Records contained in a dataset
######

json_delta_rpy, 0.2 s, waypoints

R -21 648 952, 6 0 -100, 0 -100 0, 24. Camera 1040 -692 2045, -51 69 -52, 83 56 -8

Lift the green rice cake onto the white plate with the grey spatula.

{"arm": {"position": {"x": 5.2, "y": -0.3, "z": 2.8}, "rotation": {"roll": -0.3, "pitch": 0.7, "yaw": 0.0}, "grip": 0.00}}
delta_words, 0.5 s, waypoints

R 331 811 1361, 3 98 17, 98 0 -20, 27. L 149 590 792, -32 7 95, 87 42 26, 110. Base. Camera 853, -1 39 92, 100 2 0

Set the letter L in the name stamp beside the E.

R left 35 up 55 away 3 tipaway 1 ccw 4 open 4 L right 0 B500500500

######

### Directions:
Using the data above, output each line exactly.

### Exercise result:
json_delta_rpy, 0.2 s, waypoints

R -21 648 952, 6 0 -100, 0 -100 0, 24. Camera 1040 -692 2045, -51 69 -52, 83 56 -8

Lift the green rice cake onto the white plate with the grey spatula.

{"arm": {"position": {"x": 5.2, "y": -0.3, "z": 2.8}, "rotation": {"roll": -0.3, "pitch": 0.7, "yaw": 0.0}, "grip": 0.00}}
delta_words, 0.5 s, waypoints

R 331 811 1361, 3 98 17, 98 0 -20, 27. L 149 590 792, -32 7 95, 87 42 26, 110. Base. Camera 853, -1 39 92, 100 2 0

Set the letter L in the name stamp beside the E.

R left 35 up 55 away 3 tipaway 1 ccw 4 open 4 L right 0 B500500500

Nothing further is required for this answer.